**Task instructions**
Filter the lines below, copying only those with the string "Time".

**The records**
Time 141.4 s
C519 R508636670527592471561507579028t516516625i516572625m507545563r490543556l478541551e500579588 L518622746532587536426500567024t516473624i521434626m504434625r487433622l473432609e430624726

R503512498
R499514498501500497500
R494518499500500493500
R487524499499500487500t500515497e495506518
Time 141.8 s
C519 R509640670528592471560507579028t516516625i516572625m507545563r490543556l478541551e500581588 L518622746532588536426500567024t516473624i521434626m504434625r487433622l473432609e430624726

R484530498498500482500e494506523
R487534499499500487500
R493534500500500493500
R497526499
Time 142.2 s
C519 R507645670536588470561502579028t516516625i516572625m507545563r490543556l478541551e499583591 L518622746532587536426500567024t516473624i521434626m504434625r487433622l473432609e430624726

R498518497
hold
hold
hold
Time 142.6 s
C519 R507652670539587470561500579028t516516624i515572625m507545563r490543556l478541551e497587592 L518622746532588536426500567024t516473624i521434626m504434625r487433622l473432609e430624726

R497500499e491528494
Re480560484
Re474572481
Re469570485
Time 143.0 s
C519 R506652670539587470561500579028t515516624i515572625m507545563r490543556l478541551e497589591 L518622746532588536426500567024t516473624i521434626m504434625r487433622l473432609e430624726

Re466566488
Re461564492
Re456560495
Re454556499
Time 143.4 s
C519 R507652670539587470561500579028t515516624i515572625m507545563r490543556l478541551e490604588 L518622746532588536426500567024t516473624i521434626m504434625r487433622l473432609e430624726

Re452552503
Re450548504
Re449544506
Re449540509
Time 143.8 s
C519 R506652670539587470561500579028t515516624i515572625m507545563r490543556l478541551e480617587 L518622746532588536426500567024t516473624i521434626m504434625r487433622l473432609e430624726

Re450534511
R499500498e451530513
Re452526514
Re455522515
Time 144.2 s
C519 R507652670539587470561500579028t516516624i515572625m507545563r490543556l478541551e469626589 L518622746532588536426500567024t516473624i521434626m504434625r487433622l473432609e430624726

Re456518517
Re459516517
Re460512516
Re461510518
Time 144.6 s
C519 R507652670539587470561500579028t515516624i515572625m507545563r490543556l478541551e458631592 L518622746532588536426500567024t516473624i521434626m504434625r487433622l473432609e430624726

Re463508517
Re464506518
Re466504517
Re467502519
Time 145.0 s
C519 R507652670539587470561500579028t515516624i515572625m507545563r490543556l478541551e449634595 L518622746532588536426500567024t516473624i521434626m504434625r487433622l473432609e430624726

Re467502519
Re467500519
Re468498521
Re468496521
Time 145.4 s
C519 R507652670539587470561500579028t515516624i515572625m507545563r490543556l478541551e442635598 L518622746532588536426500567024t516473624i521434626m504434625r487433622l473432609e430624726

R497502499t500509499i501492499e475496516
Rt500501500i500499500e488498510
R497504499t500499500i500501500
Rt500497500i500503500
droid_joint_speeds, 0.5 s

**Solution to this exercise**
Time 141.4 s
Time 141.8 s
Time 142.2 s
Time 142.6 s
Time 143.0 s
Time 143.4 s
Time 143.8 s
Time 144.2 s
Time 144.6 s
Time 145.0 s
Time 145.4 s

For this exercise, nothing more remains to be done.